M. James Barrett, a New Enterprise Associates general partner, declined to comment on any such investment. But he said he doesn't consider Iomai, which has a number of collaborations with other companies and products in clinical trials, to be early-stage.

"If a company comes to me with nothing in the clinic or nothing even [being tested] in animals, there's almost no valuation where that makes sense," Barrett said.

Iomai's upcoming deal is clearly the exception. Even some companies with products on the market aren't getting funded.

Chief Executive Officer Jonathan Cohen of 20/20 GeneSystems Inc. said his Rockville company, which already sells its protein-identification kits to laboratories, is relying on wealthy individual investors, state and federal grants, licensing fees and revenue to survive while he continues to pursue venture capital.

"Venture capital isn't going to play the role it did in the '90s," he said. "We're going to build a great company with venture capital or without it."
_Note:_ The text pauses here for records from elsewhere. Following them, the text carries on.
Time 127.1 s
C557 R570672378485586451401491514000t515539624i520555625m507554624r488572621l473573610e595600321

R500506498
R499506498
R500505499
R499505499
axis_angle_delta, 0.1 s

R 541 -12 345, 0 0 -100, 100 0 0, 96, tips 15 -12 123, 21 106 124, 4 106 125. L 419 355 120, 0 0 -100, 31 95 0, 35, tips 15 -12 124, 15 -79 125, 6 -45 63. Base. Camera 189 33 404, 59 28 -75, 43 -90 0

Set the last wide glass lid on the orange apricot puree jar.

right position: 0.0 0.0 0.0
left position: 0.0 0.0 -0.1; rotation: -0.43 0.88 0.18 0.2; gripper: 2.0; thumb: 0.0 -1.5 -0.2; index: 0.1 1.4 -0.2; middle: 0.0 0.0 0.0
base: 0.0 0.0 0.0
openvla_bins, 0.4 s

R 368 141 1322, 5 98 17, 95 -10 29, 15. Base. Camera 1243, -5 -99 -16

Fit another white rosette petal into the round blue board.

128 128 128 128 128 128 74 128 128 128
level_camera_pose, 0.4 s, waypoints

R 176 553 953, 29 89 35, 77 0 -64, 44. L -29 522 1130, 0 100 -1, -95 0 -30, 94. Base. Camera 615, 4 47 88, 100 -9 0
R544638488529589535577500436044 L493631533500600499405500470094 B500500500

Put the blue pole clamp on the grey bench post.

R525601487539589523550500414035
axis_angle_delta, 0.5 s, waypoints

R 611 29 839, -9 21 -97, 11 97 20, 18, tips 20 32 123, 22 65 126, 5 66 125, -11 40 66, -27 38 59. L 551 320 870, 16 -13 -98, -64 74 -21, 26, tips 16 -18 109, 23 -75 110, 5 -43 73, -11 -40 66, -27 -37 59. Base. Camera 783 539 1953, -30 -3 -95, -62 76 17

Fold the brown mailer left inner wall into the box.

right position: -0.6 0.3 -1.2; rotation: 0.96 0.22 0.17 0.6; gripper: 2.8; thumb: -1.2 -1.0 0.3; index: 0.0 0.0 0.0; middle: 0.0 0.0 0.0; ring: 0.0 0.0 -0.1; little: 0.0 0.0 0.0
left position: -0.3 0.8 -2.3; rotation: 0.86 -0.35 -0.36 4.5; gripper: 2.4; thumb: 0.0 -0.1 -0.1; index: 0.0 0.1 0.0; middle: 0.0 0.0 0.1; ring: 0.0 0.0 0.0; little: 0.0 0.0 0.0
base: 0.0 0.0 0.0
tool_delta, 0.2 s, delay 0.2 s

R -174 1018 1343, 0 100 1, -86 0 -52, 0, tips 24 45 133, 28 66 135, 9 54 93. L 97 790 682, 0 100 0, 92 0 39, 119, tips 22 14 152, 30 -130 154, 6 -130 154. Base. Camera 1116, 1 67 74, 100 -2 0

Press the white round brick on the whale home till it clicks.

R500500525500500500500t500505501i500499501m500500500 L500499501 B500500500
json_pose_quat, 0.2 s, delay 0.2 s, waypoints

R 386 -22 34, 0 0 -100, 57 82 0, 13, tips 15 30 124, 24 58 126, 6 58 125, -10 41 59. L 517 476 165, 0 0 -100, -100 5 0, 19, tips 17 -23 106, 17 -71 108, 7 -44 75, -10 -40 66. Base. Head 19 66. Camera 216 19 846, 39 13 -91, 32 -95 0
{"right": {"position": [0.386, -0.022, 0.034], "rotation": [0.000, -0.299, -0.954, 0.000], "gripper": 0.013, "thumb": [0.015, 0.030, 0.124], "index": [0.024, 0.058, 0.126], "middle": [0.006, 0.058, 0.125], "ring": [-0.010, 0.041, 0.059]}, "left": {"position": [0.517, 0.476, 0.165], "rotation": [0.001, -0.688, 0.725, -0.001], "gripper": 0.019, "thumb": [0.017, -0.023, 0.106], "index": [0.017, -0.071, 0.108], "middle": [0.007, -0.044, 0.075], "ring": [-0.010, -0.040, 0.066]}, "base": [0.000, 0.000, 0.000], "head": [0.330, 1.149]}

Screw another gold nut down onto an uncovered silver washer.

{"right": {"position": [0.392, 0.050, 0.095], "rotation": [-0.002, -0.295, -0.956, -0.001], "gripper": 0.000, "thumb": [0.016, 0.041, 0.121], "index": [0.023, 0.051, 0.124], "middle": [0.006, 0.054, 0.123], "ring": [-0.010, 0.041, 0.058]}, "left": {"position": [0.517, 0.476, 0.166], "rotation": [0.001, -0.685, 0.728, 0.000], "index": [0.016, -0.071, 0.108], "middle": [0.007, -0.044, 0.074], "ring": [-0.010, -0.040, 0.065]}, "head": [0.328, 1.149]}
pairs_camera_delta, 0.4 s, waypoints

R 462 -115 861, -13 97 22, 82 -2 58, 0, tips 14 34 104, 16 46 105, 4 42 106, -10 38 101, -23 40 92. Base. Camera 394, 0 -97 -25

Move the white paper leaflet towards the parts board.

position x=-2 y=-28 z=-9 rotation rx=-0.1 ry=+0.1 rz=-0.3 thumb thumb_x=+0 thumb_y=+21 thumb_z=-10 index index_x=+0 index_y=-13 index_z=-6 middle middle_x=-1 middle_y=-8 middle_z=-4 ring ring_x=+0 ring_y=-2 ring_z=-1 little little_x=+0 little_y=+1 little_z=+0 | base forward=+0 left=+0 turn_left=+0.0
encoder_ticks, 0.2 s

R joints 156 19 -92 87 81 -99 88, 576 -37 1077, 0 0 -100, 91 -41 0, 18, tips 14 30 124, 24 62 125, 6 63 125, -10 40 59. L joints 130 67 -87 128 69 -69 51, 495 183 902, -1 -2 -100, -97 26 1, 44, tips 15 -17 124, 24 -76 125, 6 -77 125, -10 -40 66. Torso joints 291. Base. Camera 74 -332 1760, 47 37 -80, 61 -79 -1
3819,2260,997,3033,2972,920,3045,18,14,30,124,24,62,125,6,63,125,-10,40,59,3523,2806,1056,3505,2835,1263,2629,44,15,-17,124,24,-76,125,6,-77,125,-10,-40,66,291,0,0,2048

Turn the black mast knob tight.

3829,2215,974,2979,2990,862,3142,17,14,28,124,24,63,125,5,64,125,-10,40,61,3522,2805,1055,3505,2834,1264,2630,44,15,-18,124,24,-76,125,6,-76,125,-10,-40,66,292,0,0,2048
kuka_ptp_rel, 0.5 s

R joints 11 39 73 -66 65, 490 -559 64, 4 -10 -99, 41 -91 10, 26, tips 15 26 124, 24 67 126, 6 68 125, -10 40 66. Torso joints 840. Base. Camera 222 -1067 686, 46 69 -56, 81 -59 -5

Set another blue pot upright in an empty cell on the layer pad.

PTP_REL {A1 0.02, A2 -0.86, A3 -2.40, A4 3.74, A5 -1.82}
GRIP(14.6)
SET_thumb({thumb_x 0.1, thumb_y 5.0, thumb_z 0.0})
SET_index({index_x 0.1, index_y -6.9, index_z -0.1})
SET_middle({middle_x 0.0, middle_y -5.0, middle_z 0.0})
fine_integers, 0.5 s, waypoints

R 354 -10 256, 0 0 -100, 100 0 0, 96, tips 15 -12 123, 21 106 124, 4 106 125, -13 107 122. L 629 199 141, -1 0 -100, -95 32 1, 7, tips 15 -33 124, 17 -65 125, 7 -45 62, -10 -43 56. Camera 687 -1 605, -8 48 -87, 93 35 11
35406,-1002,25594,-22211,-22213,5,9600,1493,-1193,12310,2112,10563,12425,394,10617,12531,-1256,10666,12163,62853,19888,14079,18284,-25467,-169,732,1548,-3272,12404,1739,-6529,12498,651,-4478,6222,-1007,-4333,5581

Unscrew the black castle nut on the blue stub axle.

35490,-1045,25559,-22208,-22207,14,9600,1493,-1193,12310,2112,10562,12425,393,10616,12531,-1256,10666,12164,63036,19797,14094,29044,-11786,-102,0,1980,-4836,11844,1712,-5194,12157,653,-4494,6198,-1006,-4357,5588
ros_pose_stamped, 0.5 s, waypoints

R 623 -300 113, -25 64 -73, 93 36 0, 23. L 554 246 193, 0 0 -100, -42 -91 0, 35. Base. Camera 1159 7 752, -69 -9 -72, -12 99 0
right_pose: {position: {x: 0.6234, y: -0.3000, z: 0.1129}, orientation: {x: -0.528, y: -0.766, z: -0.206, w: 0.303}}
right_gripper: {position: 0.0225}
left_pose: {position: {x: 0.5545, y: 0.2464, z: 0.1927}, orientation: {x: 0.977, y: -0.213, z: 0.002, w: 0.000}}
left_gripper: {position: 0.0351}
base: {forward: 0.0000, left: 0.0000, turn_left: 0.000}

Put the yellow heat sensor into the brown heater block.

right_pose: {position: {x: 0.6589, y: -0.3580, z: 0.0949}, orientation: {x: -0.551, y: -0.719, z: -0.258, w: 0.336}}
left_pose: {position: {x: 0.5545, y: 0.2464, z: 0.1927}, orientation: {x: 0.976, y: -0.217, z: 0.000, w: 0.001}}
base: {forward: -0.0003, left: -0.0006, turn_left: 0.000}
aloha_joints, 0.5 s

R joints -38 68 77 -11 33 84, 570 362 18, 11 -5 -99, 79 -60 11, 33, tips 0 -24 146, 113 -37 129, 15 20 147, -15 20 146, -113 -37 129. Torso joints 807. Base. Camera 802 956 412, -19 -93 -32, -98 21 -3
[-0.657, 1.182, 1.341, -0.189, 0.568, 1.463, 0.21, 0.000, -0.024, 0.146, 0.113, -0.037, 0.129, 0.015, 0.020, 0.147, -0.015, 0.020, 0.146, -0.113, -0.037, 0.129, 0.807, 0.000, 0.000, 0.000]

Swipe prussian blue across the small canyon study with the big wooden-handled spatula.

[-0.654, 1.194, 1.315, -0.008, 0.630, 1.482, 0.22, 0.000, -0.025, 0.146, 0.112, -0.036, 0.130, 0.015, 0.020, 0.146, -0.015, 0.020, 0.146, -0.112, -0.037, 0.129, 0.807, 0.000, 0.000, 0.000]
But Cohen is still trying. He met recently with Fidler - for the third time.

Lee F. "Frank" Kolakowski, CEO of ReceptorBase Inc., a tiny Baltimore developer of gene databases and software for drug discovery, said he's decided to concentrate on getting a few contracts before going back to venture capitalists. His experience talking with them has convinced him that they otherwise won't sign on.

Amy Chu of Cell Works Inc., the Baltimore developer of drug-delivery technology and a blood test for cancer, was optimistic as she paused for an interview on a fund-raising trip.

"Our technology is getting close to Phase I trials, and we're getting a much warmer reception than we were a year ago," said Chu, the company's vice president of strategy and business development. "I'm a little surprised by that. I was expecting the worst."

But FASgen's McIntosh, who said he has met with up to 60 venture capital firms in the past 12 months, isn't feeling the warmth. The 3-year-old company, which has five full-time employees, has kept going on a series of government grants. McIntosh so far hasn't had any luck, however, supplementing the $3 million in venture capital the company raised in 2000.

"It really is a grind out there," McIntosh said.